The bundle ID uniquely defines each App. It is specified in Xcode. A single Xcode project can have multiple Targets and therefore output multiple apps. A common use case for this is an app that has both lite/free and pro/full versions or is branded multiple ways.

spec: is provisioning profile a private key?

Archive

An archive is a bundle that includes your app binary along with symbol information.

  • Archive is the format our app is in when we distribute it for testing or validate and submit it to App Store Connect.
    • in other words, to upload our app to App Store, we must first archive it.

The archive contains debugging information.

  • While testing the app through TestFlight, keep the archive with the debugging information to make it easier to interpret crash reports later.

Archives for each version of our app should be saved.

Using Archives:

  • Archives can be found in Window > Organizer
  • Archives can be made in Product > Archive

Symbolication

Symbolication deals with translating how a computer sees code at runtime (that is, machine code dealing with low-level processes) and how we as developers see code.

  • without symbolication, we would be reading machine code debug logs.

Asset Catalog

Asset catalogs simplify access to app resources by mapping between named assets and one or more files targeted for different device attributes.

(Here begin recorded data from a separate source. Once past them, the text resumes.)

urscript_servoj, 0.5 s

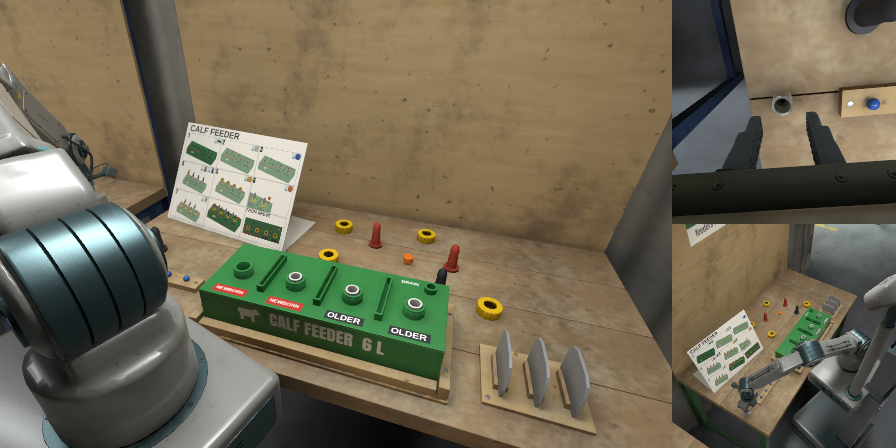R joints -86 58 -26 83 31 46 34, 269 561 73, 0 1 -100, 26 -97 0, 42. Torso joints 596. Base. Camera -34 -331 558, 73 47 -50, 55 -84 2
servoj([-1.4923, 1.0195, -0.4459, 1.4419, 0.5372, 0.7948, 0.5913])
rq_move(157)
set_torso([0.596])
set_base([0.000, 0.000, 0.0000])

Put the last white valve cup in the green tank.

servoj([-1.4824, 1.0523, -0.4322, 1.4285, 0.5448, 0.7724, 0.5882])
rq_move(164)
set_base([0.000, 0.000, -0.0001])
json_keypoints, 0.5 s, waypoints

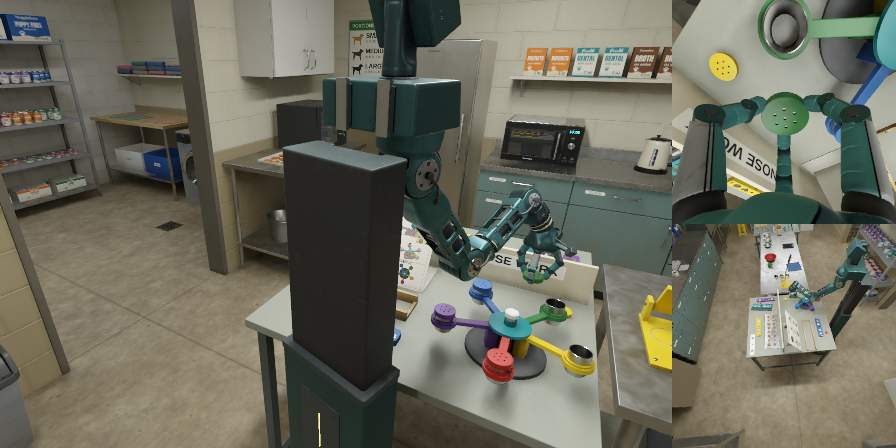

  • ex. depending on whether the user is using an iPad or iPhone, we want to serve up different versions of each Asset. It is a waste to download iPhone 12 optimized images for an iPad user of our app.

Asset Catalog is found in a Assets.xcassets or Images.xcassets directory

Contents.json files encode the attributes for elements represented by folders in the hierarchy. Each folder can contain one Contents.json file that encodes the attributes for the asset or group it contains.